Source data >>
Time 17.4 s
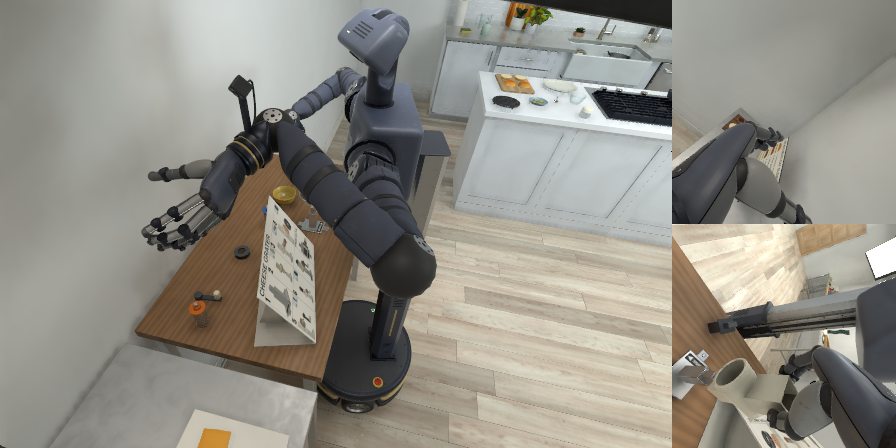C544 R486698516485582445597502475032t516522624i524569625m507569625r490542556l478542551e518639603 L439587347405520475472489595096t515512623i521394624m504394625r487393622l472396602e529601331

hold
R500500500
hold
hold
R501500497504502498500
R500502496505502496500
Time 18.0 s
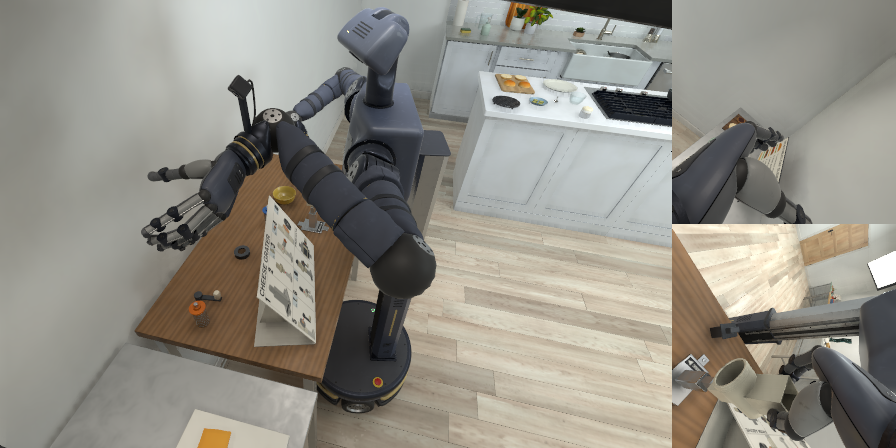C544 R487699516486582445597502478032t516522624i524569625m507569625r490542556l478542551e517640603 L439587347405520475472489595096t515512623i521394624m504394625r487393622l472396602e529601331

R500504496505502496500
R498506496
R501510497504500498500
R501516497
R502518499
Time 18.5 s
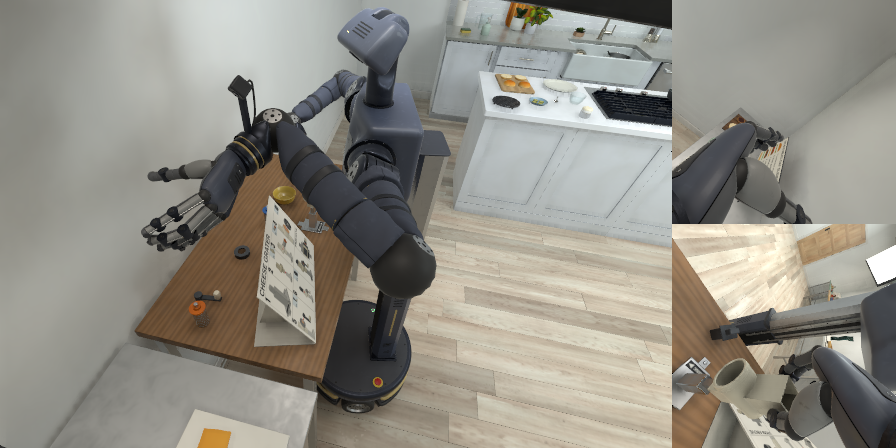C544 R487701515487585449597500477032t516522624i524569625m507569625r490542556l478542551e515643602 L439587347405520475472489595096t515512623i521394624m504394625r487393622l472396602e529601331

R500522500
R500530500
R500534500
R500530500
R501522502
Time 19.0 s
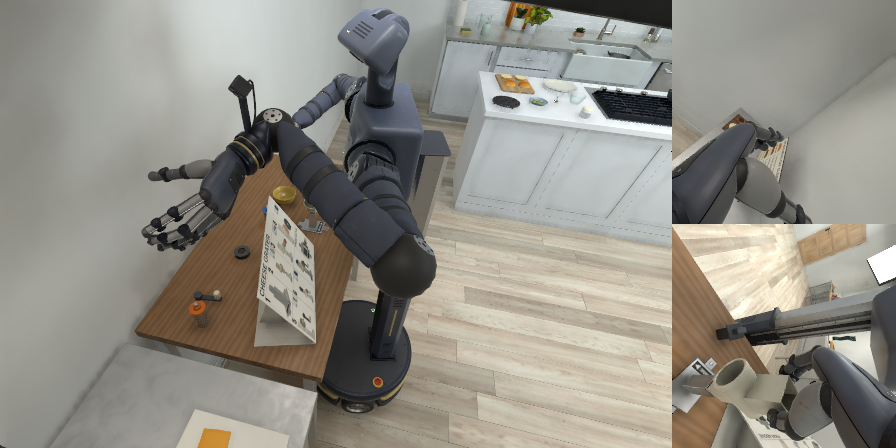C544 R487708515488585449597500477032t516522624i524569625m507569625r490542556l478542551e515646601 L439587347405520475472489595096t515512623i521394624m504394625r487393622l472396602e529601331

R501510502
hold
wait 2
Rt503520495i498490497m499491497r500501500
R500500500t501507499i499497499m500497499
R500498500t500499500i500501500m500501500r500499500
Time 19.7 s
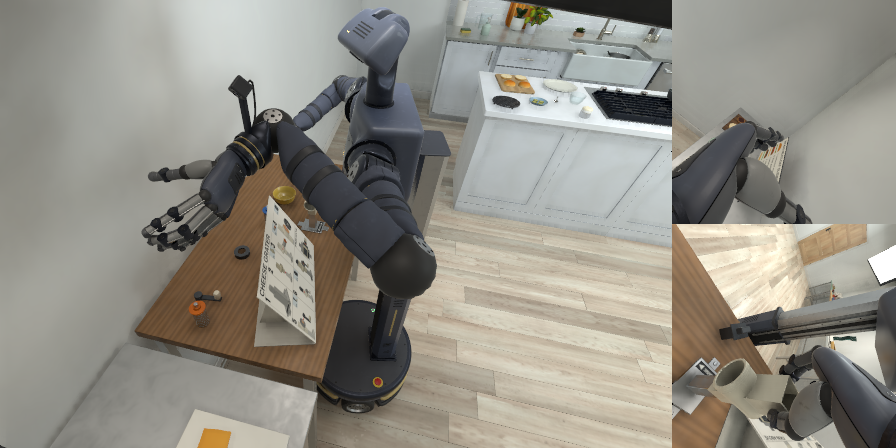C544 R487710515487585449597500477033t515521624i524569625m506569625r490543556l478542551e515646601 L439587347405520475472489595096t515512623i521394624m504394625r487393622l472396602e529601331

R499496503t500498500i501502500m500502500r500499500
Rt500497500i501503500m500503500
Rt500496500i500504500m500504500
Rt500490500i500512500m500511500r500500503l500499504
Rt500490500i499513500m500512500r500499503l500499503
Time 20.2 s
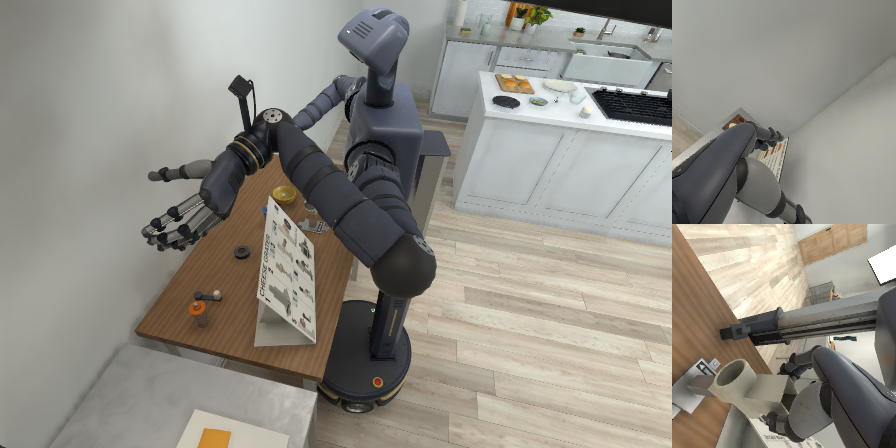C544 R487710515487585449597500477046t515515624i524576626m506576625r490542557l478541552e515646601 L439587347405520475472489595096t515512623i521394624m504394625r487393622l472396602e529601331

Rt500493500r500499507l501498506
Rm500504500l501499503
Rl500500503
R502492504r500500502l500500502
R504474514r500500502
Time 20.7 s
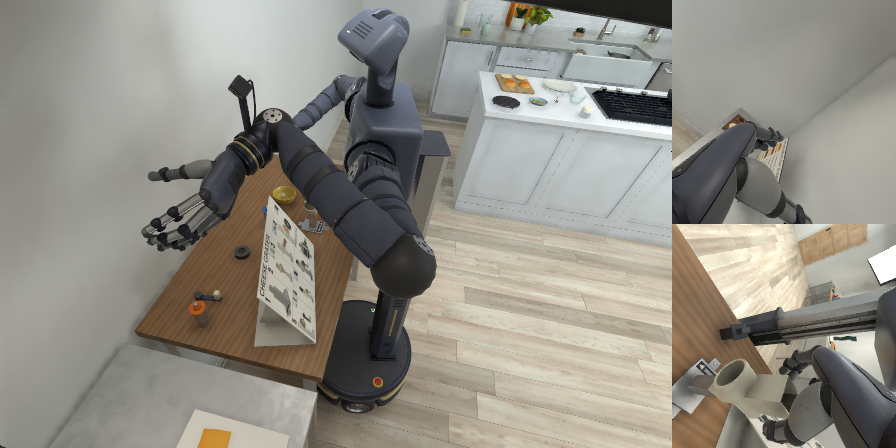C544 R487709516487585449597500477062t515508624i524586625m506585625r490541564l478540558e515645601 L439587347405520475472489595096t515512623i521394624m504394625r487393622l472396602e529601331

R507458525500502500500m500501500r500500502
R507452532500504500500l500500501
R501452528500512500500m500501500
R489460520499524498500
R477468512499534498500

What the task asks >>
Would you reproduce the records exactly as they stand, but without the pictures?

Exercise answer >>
Time 17.4 s
C544 R486698516485582445597502475032t516522624i524569625m507569625r490542556l478542551e518639603 L439587347405520475472489595096t515512623i521394624m504394625r487393622l472396602e529601331

hold
R500500500
hold
hold
R501500497504502498500
R500502496505502496500
Time 18.0 s
C544 R487699516486582445597502478032t516522624i524569625m507569625r490542556l478542551e517640603 L439587347405520475472489595096t515512623i521394624m504394625r487393622l472396602e529601331

R500504496505502496500
R498506496
R501510497504500498500
R501516497
R502518499
Time 18.5 s
C544 R487701515487585449597500477032t516522624i524569625m507569625r490542556l478542551e515643602 L439587347405520475472489595096t515512623i521394624m504394625r487393622l472396602e529601331

R500522500
R500530500
R500534500
R500530500
R501522502
Time 19.0 s
C544 R487708515488585449597500477032t516522624i524569625m507569625r490542556l478542551e515646601 L439587347405520475472489595096t515512623i521394624m504394625r487393622l472396602e529601331

R501510502
hold
wait 2
Rt503520495i498490497m499491497r500501500
R500500500t501507499i499497499m500497499
R500498500t500499500i500501500m500501500r500499500
Time 19.7 s
C544 R487710515487585449597500477033t515521624i524569625m506569625r490543556l478542551e515646601 L439587347405520475472489595096t515512623i521394624m504394625r487393622l472396602e529601331

R499496503t500498500i501502500m500502500r500499500
Rt500497500i501503500m500503500
Rt500496500i500504500m500504500
Rt500490500i500512500m500511500r500500503l500499504
Rt500490500i499513500m500512500r500499503l500499503
Time 20.2 s
C544 R487710515487585449597500477046t515515624i524576626m506576625r490542557l478541552e515646601 L439587347405520475472489595096t515512623i521394624m504394625r487393622l472396602e529601331

Rt500493500r500499507l501498506
Rm500504500l501499503
Rl500500503
R502492504r500500502l500500502
R504474514r500500502
Time 20.7 s
C544 R487709516487585449597500477062t515508624i524586625m506585625r490541564l478540558e515645601 L439587347405520475472489595096t515512623i521394624m504394625r487393622l472396602e529601331

R507458525500502500500m500501500r500500502
R507452532500504500500l500500501
R501452528500512500500m500501500
R489460520499524498500
R477468512499534498500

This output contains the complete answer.